No quiero yo deberle nada a la poesía,
ni cobrarle a ella una continua presencia,
una cuenta que se mida en vasta producción,
forzada literatura por una indeseada deuda
que me exige que pague todas las letras.
Quiero un arte sereno que fluya sin metas,
libre de cualquier otra exigencia, abierto,
solo proclama de mi particular exégesis,
un mundo filtrado a través de mis sentidos
que se presenta franco, sin hora marcada.
Quiero sí el cristal traslúcido y luminoso,
que todas mis otras lecturas se revelen,
las sombras y las luces, los silencios y los gritos,
legado de todas esas otras letras impregnadas,
el sedimento fecundo para un particular sentir.

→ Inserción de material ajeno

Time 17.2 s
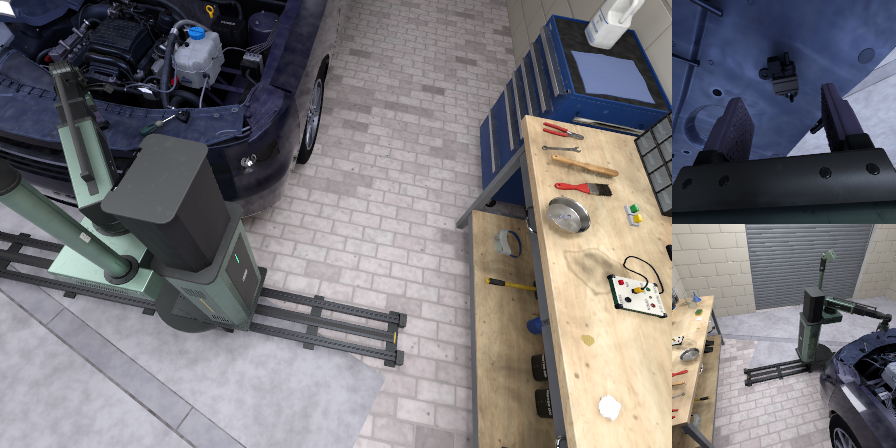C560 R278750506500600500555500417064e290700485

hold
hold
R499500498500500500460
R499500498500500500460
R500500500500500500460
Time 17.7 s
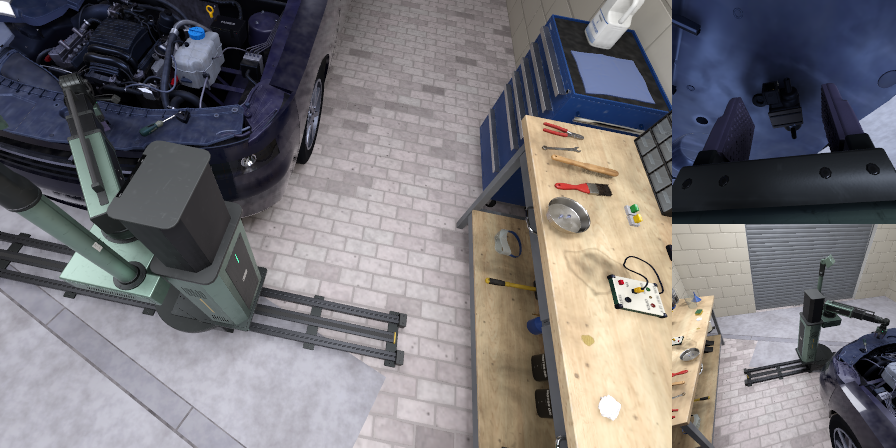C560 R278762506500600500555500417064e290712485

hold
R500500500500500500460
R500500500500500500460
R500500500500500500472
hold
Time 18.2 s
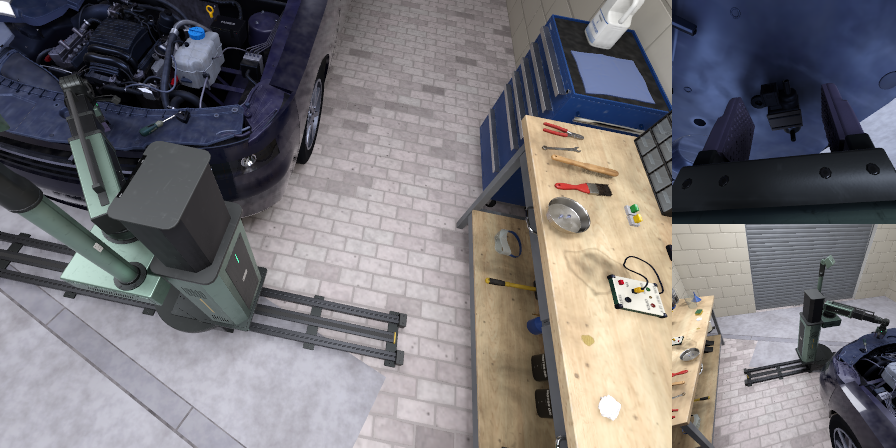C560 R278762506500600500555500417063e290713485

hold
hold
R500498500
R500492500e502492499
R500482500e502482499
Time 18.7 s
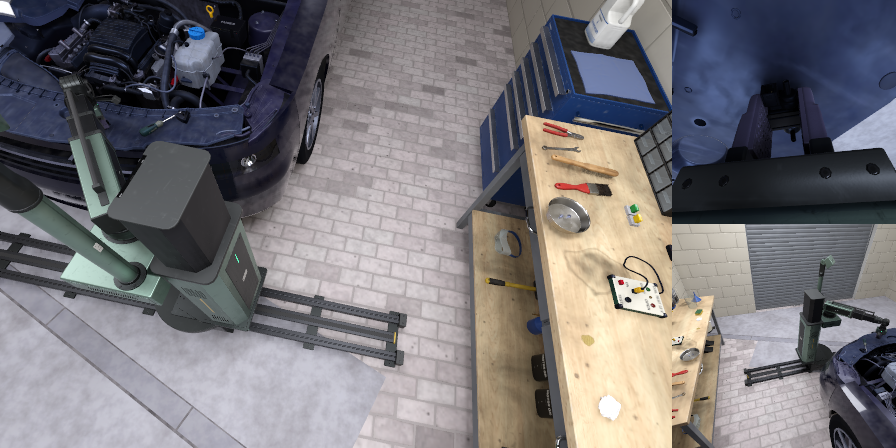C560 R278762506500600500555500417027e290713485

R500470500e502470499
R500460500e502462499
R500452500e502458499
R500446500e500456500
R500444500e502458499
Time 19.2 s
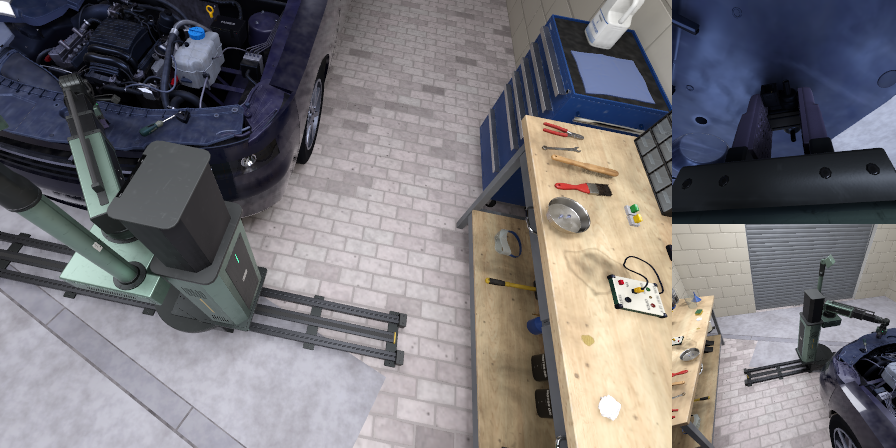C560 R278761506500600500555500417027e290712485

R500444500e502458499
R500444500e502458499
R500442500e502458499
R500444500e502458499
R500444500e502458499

Quiero ser la obra de mí mismo, sin otra prisa
que, ante el despertar lírico de una idea latente,
vivir la libre epifanía en una mirada febril,
que incite el solaz retrato de mi propio mundo,
un universo personal, un pensamiento universal.
Ni quiero alcanzarla ni ansiar su pronta llegada,
solo quiero estar preparado cuando aparezca,
munido de un mundo de epítetos, antítesis y símiles,
una retórica gentil elocuente y un afectuoso abrazo
que sepa traducir la poesía y le convierta en poema.